Until this country changes real power dont expect infrastructure or jobs. What did you do in Tennessee HW? Memphis is actually a cool town despite being a ghetto. I hated Nashville it is nothing like it was when O was a kid and we went down to the Oprey, now it is hipster craft beers and rainbow flags.
America is making the transition to third world. Soon they won’t have the competance to project power overseas, and without the US empire propping up the global US dollar ponzi scheme, America will change from going down hill fast, to falling off a cliff. In the future, you will look back to how things are today, and think of it as the good old days compared to what is coming.
“America is making the transition to third world.”
Has been, for more than 50 years, by design.
The Brooklyn and Manhattan bridges are still standing after 100 years with trains and traffic that is was not meant to support. Why is it still standing? Take one guess.

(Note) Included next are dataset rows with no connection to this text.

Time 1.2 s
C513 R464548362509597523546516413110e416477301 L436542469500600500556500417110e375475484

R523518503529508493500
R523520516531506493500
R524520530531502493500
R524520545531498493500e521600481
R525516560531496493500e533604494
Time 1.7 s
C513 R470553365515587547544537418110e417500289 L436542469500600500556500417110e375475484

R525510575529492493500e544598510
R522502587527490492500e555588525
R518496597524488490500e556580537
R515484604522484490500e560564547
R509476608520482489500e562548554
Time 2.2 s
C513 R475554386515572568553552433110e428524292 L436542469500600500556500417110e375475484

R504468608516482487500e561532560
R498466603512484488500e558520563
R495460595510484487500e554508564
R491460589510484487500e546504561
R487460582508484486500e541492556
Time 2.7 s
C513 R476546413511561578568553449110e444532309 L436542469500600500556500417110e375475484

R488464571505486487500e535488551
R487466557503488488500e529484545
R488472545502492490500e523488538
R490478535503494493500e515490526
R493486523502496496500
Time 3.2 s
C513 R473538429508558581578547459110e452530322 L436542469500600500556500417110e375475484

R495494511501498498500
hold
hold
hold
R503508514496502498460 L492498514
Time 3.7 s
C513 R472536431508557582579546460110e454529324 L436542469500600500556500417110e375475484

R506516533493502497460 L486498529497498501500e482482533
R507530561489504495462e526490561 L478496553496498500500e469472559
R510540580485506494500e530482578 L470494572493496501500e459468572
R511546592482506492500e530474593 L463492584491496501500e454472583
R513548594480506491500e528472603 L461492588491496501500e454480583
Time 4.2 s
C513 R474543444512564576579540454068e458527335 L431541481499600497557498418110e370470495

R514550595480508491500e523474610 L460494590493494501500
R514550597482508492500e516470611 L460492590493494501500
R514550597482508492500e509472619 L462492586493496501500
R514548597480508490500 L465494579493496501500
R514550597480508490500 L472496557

Manhattan Bridge center collapsed in the 80s. A few cars went plummeting into the East River
“The Brooklyn and Manhattan bridges are still standing after 100 years ”
All were designed by Germans.
This Memphis bridge could wind up being another Silver Bridge, the one on the Ohio River that went down.
Who is going to do the actual dirty, back-breaking and dangerous labor to fix all the crumbling physical infrastructure?
Memphis has been transitioning into a bantustan for the last 30 years.
The trillions we spend on public assistance, and I’m not talking about SS, could be spend on rebuilding roads, bridges, and other systems.
It is not a load bearing beam. The cables carry the load. That beam had to do with minimizing sway.
Now they looked at the 2019 drone inspection, and there it was. The crack was there in 2019. They just painted over it.
Memphis area is a major niggertown. They just painted over it. Hard to tell when, but the joggers just painted over it.
So they closed the Hernando too, which proves beyond any doubt this is DNC enemy action. Shut down I-40, and keep it shut till the Republicans approve the so called infrastructure bill ( which has very little money for roads).
This is a terrorist junta. They are shutting down the highway system.
BTW, the maintenance was delayed because Arkansas and Tennessee had been squabbling for years over who would pay for it.
America is circling the drain. We need a new country
Of course things are falling apart, and “infrastructure” spending will be diverted to liberal social causes. America quite simply has a majority of bad people and we are ruled by the villains they vote in.